The rust-toolchain.toml file also says that we want the Rust standard library source code, which we'll need this to build the core of the standard library.
Finally, we can write and run some code!
Without the full standard library, we also can't use the usual Rust main. By default, Rust would add some setup code that requires the full std. Instead, we use arduino_hal::entry to designate the main function.
#![no_std]
#![no_main] // Consequence of no_std
use panic_halt as _;
#[arduino_hal::entry]
fn main() -> ! {
let dp = arduino_hal::Peripherals::take().unwrap();
let pins = arduino_hal::pins!(dp);
let mut serial = arduino_hal::default_serial!(dp, pins, 57600);
ufmt::uwriteln!(serial, "Hello, world!").unwrap();
loop {} // There's nothing if we exit
}
You can run this as cargo run with your Arduino or AVR board plugged in.

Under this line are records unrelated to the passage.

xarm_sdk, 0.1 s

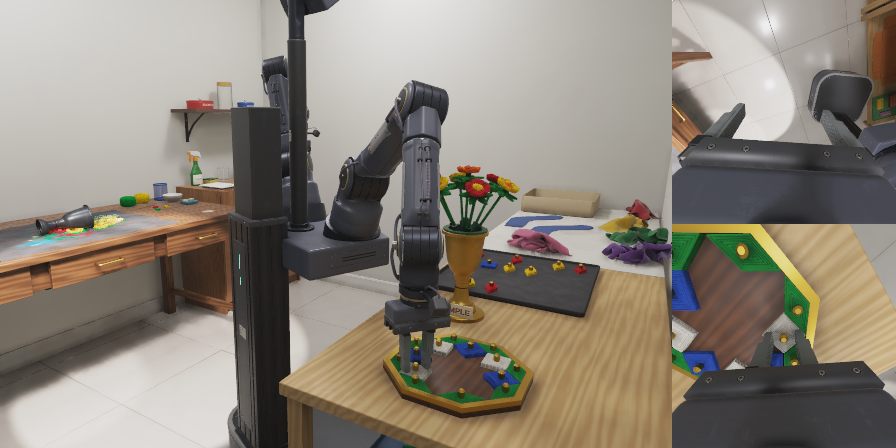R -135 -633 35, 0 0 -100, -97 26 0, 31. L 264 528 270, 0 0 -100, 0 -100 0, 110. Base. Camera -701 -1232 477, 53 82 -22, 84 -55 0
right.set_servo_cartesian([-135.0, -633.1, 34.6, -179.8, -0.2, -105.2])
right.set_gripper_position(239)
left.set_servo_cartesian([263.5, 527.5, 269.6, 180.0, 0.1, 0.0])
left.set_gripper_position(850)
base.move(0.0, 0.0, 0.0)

If everything worked correctly, you should see something like the below output, ending in "Hello, World!"
Running `ravedude target/avr-none/debug/rust_on_arduino.elf`
Board Arduino Uno
Programming target/avr-none/debug/rust_on_arduino.elf => /dev/cu.usbmodem1101
Reading 1184 bytes for flash from input file rust_on_arduino.elf
Writing 1184 bytes to flash
Writing | ################################################## | 100% 0.23 s
Reading | ################################################## | 100% 0.18 s
1184 bytes of flash verified
Avrdude done. Thank you.
Programmed target/avr-none/debug/rust_on_arduino.elf
Console /dev/cu.usbmodem1101 at 57600 baud
CTRL+C to exit.
Hello, world!